I learned more Russian in a month in Ventspils than I have in the last several years. Why? Because I was around people speaking good Russian, not the Soviet patois (and occasional trasianka) one often hears here -- and the talk wasn't weighted with chauvinism. Over at the corner store, after years of learning to shop in Russian, I finally asked whether the cashier ever planned to learn the word for milk in Latvian (it being emblazoned in large letters on every carton in the cooler). No -- that would be diskriminatsiya, she said.

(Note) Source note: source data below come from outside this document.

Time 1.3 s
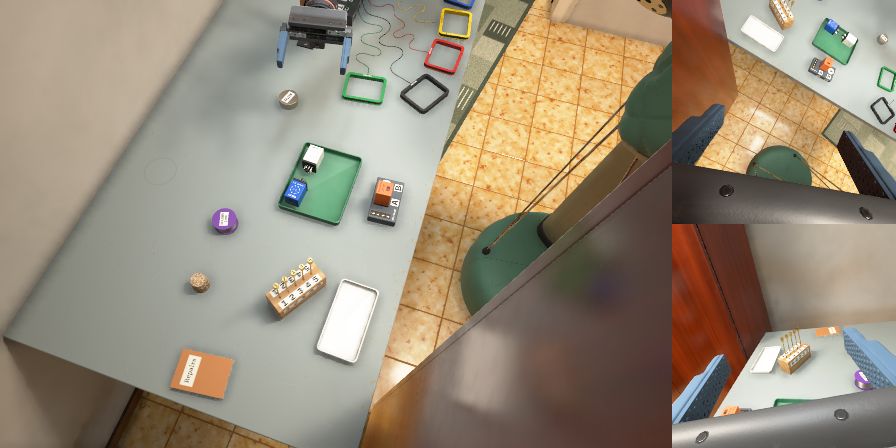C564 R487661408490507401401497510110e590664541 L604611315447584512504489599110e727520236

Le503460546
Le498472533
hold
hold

"Leonid Krysin, the deputy director of the Russian Language Institute at the Russian Academy of Sciences, warned that the use of [the] Russian language is waning in former Soviet republics," RFE reports. Krysin on Uzbekistan: "It's very possible that in a few decades, Russian will no longer be spoken there. Or, at least, it will exist, but only as a foreign language that is taught in schools like any other."

Russian retains remarkable prestige in Latvia despite its lack of official status. It is, after all, the mother tongue of more than a third of the population. Babich forgets why this Latvian world is so Russian -- like Miroslav Mitrofanov, a Latvian MP who provided bitter commentary re my post on the imperial behemoth, Babich prefers to ignore the history of Russification and Nazi-Soviet aggression. Not long ago, Polish, Yiddish, and German were major minority languages in Latvia. It's not only Latvian that suffered during the occupation -- with the exception of Polish and Romani (and, to a degree, Belarusian), now renascent in a free Latvia, not only the tongues but also the people who spoke them are gone, murdered, banished, or coercively assimilated. I think it's telling that only the Russian minority schools whined about the education reform on principle -- of course, some in the so-called "Russian community" think teaching Ukrainian or Belarusian is part of a plot to dilute or splinter the "Russian world" Babich is so eager to "protect.".

"Or, at least, it will exist, but only as a foreign language that is taught in schools like any other." Nah -- I accidentally found myself at the unveiling of a new taxi company the other day. Hey, I got a free ride home, even. Ah, the smell of new vehicles and the scent of gratuities! The driver could speak no Latvian at all, though. All of the Letts getting free rides blissfully switched to Russian, myself included. But these taxis will service a hotel that receives guests from the "real" Latvia (i.e., Rīga). But heck, the cabbies know a smattering of English. The boy who learned Italian instead of Russian will use the new international language. It's a Russian world, right now -- or a backwater in a country where the conquerors' tongue is rapidly becoming "like any other."

Naturally, Russian is "just" a language -- one that many Latvians enjoy. A great language. When one can get a drink in Latvian in the boondocks of Latvia -- in a language which has less than 2 million speakers as opposed to those 274 million, and possesses only a shrinking little patch of the world -- language politics will lose yet more of their notorious intensity here. Unless homines sovietici like Babich keep babbling in the retro, of course, and "the Russian world" is really code for empire.

Do we want it or not, indeed.

I took the photograph in my local market -- since the language laws were liberalized at the behest of "Europe," Latvian has begun to disappear from the stalls. But the tomatoes are from the Netherlands.